For a quick start, drag the Date dimension to the Columns shelf, the Sales
dimension to the Rows shelf, and the Product Type dimension to the color shelf.
Tableau turns this into the bar chart shown in Figure 2, complete with legend.
With most BI products, turning a crosstab into a chart would be a several-step
process; Tableau effectively short-circuits the process to let you create the
charts directly.
But just knowing sales by product by year is a very gross measure of
performance. It’s easy to drill in and get more information out of Tableau by
adding more fields to the worksheet. Drag the Market field on the Columns shelf,
and it adds subcolumns to the layout. Similarly, drag the Sales field to the
Rows shelf and the Profit measure to the Size shelf.
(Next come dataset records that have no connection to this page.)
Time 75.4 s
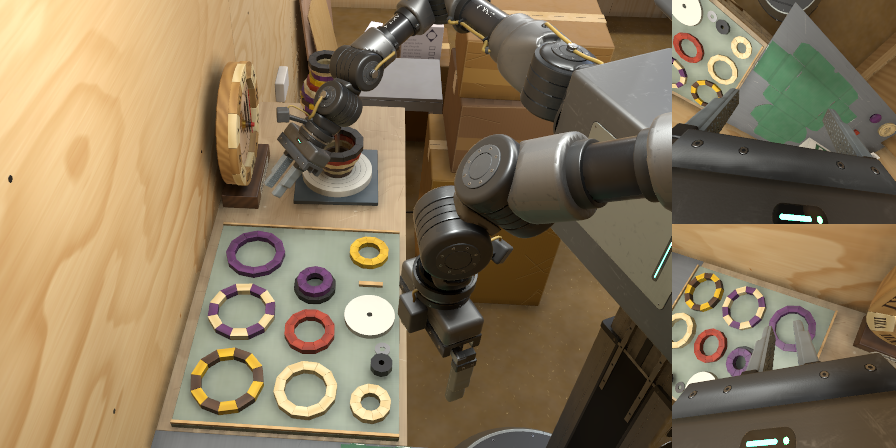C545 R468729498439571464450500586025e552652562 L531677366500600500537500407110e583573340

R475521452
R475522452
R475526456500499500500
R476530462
Figure 3 shows the
result.
Let’s take a moment and look at some of the information that you cna see on
this worksheet now, after just half a dozen drag-and-drop operations:
- In decaf beverages, the profit is all in smoothies.
- Almost all the profit in decaf is coming from the Central and West
regions. - There are no tea sales in the South region.
- The East region sells a lot of espresso but doesn’t manage to make
any money doing it.
These facts would be there whether you were looking at a numeric spreadsheet
or even the raw data, of course. The nice thing about Tableau is that the
automatic use of factors such as size and color makes this sort of information
jump out at the human eye. We’re very good at spotting such visual patterns.
Going Beyond Simplicity
Tableau’s capabilities don’t end with drag-and-drop chart construction,
impressive though that is. For example, you can easily get the details for that
mysteriously underperforming espresso in the East region. Just use Ctrl-click to
select the two bar segments representing that data, then right-click and select
View Underlying Data. Tableau opens up a data sheet, as shown in Figure 4, with
the actual data represented by that portion of the chart. You can also choose to
export the data behind any piece of a Tableau worksheet to an Access
database. Or, if you’re preparing a presentation, you can copy the table as
an image for easy pasting into your slides.
Filtering data is easy as well. You can use the dropdown arrow next to any
field that you’ve dragged to the worksheet to filter on that field, selecting
one, some, or all values from the field to display. You can also drag any other
field to the Filters shelf, and use that field to filter the data without it
otherwise affecting the display. Done with a filter? Just drag it off the
Filters shelf to get rid of it.
For finer distinctions, you can drag a field to the Level of Detail shelf.
For example, drop the Product field there and each bar in the bar charts becomes
segmented to show the contribution of individual products to its size and
height. Hovering the cursor over any segment brings up a little window (similar
to a tooltip) with the full details about what the segment represents.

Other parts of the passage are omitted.